La querelle sur ce projet de législation a mené la semaine dernière le gouvernement au bord de potentielles élections anticipées, les partis émettant chacun des ultimatums.

Les ultra-orthodoxes avaient menacé de torpiller le budget de l’Etat 2019 si le projet de loi sur la conscription ne passait pas en lecture préliminaire cette semaine, et le ministre des Finances Moshe Kahlon avait menacé de démissionner en cas de non-adoption du budget.

Conformément à l’accord, le budget devrait être maintenant approuvé en séance plénière de la Knesset.

Le compromis stipule que le Premier ministre Benjamin Netanyahu ne limogera pas la ministre de Yisrael Beytenu Sofa Landver, qui, lundi, avait fait appel de l’approbation du texte par une commission ministérielle.

Selon la jurisprudence, un ministre en exercice ne peut pas voter contre une décision ministérielle gouvernementale.

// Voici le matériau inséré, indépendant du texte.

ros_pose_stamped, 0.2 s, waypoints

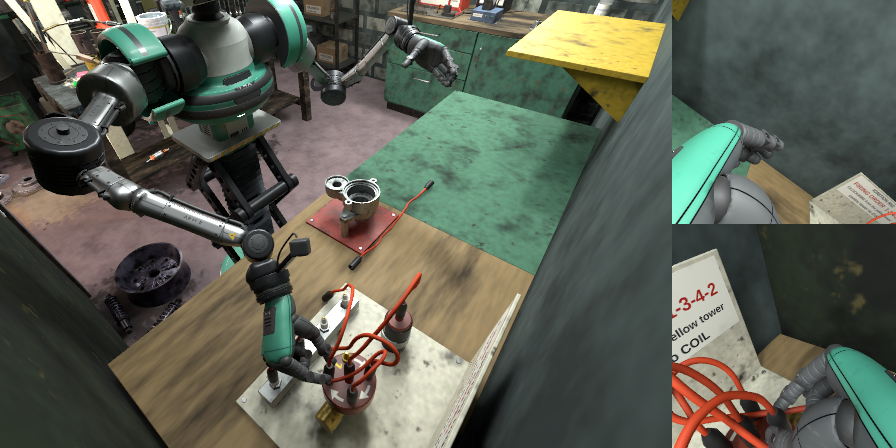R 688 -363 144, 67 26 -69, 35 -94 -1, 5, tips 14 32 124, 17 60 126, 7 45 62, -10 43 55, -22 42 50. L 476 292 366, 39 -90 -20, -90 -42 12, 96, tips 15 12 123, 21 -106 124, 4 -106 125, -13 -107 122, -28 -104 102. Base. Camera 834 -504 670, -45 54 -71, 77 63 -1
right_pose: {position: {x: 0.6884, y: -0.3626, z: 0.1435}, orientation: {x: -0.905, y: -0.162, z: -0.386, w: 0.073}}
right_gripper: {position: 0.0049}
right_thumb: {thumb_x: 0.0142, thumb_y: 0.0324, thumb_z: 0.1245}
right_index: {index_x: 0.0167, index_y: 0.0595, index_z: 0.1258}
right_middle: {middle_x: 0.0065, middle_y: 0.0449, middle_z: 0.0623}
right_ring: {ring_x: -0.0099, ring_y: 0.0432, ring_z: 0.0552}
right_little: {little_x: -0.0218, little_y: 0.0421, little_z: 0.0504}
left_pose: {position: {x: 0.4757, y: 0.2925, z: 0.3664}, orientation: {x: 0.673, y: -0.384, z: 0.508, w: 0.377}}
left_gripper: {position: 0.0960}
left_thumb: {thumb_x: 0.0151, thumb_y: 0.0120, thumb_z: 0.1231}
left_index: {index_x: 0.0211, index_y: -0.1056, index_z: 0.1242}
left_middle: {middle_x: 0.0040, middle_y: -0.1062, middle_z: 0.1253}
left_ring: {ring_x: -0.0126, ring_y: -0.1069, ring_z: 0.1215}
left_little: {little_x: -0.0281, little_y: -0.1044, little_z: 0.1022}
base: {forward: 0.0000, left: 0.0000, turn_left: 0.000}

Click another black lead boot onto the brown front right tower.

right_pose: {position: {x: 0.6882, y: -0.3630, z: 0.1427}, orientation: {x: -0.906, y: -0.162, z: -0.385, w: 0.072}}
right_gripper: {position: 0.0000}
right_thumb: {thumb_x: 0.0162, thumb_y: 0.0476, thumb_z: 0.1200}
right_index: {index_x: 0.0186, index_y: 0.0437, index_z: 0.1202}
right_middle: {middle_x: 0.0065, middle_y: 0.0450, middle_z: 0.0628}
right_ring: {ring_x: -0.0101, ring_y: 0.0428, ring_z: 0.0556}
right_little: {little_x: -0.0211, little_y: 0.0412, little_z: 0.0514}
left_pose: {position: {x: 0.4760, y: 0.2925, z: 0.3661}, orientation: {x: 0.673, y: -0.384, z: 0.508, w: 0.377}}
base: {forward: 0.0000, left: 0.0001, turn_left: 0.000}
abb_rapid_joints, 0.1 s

Toutefois, selon l’accord de mardi, les ministres demanderont à Netanyahu de ne pas la limoger et garantiront que cet incident ne se reproduira pas.

Dans la journée, des sources de la coalition auraient dit, selon de multiples médias, que Netanyahu avait pris la décision de ne pas démanteler le gouvernement, « étant refroidi ».

Le Premier ministre Benjamin Netanyahu lors d’une session plénière à la Knesset, le 13 mars 2018 (Hadas Parush / Flash90)

Certains ont accusé Netanyahu de vouloir des élections anticipées afin de conclure un autre mandat avant une possible inculpation pour corruption.

Liberman avait menacé lundi de quitter la coalition, entraînant par cela de nouvelles élections.

Mais il a adouci le ton mardi.

« Si la ministre Landver n’est pas limogée du gouvernement et que les responsables de la Défense ont la permission et la possibilité d’élaborer un nouveau projet de loi qui sera présenté pour approbation à la Knesset durant la session estivale, il sera alors possible d’éviter un nouveau scrutin », a écrit Liberman sur Facebook.

Les sondages diffusés lundi soir par la principale chaîne de télévision israélienne ont montré que Yisrael Beytenu s’immiscerait à peine à la Knesset.

L’équipe du Times of Israel a contribué à cet article.